Video seen on social media shows an officer shooting seven times into Blake's back as he reached into his vehicle, where Wisconsin officials later said a knife was found.

Blake's young children were in his vehicle at the time. The shooting left Blake paralyzed, according to his father. The incident sparks days of protests and violence.

The president toured damaged businesses and met with law enforcement during his Tuesday visit to Kenosha, but didn't meet with Blake's family. Trump claimed on Monday that he wouldn't meet with them because they wanted lawyers invovled.

Unlike the president, who was urged by Wisconsin's Democratic governor not to visit Kenosha, Biden spotlighted that "there’s been overwhelming requests that I do come."

And he touted that "I spent my whole life bringing people together" and said that if he were president, "I’d be bringing people together in the White House right now" to try and ease racial tensions.

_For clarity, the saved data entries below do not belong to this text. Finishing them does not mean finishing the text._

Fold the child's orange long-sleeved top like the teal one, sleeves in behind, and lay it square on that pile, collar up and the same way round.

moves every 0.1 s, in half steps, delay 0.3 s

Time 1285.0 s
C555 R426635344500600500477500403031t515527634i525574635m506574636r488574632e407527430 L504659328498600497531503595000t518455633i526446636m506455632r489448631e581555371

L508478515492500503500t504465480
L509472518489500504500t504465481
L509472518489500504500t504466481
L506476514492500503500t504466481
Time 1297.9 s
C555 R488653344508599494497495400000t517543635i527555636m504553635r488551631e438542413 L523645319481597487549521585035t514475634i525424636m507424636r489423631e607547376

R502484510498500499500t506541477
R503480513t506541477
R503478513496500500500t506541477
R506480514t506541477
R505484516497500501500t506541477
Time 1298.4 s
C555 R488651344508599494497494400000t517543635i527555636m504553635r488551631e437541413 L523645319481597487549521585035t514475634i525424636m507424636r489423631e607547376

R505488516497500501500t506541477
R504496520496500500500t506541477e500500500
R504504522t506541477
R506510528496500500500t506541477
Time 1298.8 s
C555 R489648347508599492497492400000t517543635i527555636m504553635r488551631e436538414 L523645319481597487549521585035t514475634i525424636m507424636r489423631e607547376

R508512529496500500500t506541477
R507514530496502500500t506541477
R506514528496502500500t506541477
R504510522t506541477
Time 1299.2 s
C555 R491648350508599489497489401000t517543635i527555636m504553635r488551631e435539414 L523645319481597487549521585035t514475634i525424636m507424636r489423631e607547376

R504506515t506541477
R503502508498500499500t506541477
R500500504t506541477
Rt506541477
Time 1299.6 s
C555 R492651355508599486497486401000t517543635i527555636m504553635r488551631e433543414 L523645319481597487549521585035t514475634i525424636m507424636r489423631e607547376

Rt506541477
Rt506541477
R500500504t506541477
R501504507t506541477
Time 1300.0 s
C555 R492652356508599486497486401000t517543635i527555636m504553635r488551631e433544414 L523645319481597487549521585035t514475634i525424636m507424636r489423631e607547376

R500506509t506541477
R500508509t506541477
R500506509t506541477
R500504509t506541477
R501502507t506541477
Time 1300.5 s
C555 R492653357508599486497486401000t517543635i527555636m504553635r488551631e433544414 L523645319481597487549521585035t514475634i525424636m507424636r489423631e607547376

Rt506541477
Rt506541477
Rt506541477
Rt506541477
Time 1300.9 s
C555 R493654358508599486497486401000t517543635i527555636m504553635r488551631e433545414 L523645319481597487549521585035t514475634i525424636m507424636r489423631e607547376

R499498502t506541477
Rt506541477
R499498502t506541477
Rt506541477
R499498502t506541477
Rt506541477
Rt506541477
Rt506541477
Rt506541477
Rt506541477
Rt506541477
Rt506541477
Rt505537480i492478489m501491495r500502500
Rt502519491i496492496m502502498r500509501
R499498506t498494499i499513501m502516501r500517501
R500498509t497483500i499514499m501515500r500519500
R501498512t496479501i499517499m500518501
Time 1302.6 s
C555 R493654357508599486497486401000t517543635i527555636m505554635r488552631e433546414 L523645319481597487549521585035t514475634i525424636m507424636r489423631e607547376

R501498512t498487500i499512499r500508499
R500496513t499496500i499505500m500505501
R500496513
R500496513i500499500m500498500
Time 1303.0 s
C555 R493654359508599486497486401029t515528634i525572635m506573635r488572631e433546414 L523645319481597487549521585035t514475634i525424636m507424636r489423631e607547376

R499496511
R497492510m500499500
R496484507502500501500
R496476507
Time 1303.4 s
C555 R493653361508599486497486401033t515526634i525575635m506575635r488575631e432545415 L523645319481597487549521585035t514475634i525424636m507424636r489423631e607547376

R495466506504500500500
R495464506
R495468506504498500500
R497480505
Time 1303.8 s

Murtaugh, responding, once again spotlighted that Biden didn't "condemn Antifa or call the rioters in our cities what they are: left-wing criminals aligned with the most extreme elements of the Democrat Party."

Asked by reporters how he intends to spend the record-breaking $364.5 million dollars in fundraising he hauled in last month, Biden said, "What I’m having to spend a lot of it on is to counter the lies by the president and his allies.

Biden also noted that he's looking forward to his presidential debates with Trump, which kickoff on Sept. 29.

"I’ve begun to prepare by going over what the president has said, multiple lies he’s told," Biden said. "What I’d love to have is a crawler at the bottom of the screen, a fact checker, when we speak."

And he argued that "I think that would make a great, great, debate if everything both of us said was instantly fact-checked by an agreed to group of people."